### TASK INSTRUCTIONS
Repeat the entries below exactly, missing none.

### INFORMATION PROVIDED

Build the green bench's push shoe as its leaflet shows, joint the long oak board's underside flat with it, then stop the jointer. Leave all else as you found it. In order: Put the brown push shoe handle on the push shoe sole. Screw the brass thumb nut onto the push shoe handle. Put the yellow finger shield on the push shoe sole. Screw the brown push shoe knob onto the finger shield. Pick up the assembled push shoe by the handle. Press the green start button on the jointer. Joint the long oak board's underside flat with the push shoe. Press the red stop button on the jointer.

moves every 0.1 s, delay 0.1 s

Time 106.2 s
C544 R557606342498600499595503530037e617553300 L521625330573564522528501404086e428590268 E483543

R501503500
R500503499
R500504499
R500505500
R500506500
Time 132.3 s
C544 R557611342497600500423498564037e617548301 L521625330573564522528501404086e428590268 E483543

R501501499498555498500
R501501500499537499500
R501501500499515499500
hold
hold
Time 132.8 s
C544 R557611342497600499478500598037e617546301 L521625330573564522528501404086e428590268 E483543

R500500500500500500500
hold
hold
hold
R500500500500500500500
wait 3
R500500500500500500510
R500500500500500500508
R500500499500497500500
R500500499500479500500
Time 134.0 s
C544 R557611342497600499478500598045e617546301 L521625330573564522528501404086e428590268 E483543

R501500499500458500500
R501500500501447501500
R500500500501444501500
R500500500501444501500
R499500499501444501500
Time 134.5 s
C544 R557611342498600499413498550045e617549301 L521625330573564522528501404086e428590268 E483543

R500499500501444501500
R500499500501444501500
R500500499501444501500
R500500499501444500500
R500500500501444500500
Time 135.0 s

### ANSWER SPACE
Build the green bench's push shoe as its leaflet shows, joint the long oak board's underside flat with it, then stop the jointer. Leave all else as you found it. In order: Put the brown push shoe handle on the push shoe sole. Screw the brass thumb nut onto the push shoe handle. Put the yellow finger shield on the push shoe sole. Screw the brown push shoe knob onto the finger shield. Pick up the assembled push shoe by the handle. Press the green start button on the jointer. Joint the long oak board's underside flat with the push shoe. Press the red stop button on the jointer.

moves every 0.1 s, delay 0.1 s

Time 106.2 s
C544 R557606342498600499595503530037e617553300 L521625330573564522528501404086e428590268 E483543

R501503500
R500503499
R500504499
R500505500
R500506500
Time 132.3 s
C544 R557611342497600500423498564037e617548301 L521625330573564522528501404086e428590268 E483543

R501501499498555498500
R501501500499537499500
R501501500499515499500
hold
hold
Time 132.8 s
C544 R557611342497600499478500598037e617546301 L521625330573564522528501404086e428590268 E483543

R500500500500500500500
hold
hold
hold
R500500500500500500500
wait 3
R500500500500500500510
R500500500500500500508
R500500499500497500500
R500500499500479500500
Time 134.0 s
C544 R557611342497600499478500598045e617546301 L521625330573564522528501404086e428590268 E483543

R501500499500458500500
R501500500501447501500
R500500500501444501500
R500500500501444501500
R499500499501444501500
Time 134.5 s
C544 R557611342498600499413498550045e617549301 L521625330573564522528501404086e428590268 E483543

R500499500501444501500
R500499500501444501500
R500500499501444501500
R500500499501444500500
R500500500501444500500
Time 135.0 s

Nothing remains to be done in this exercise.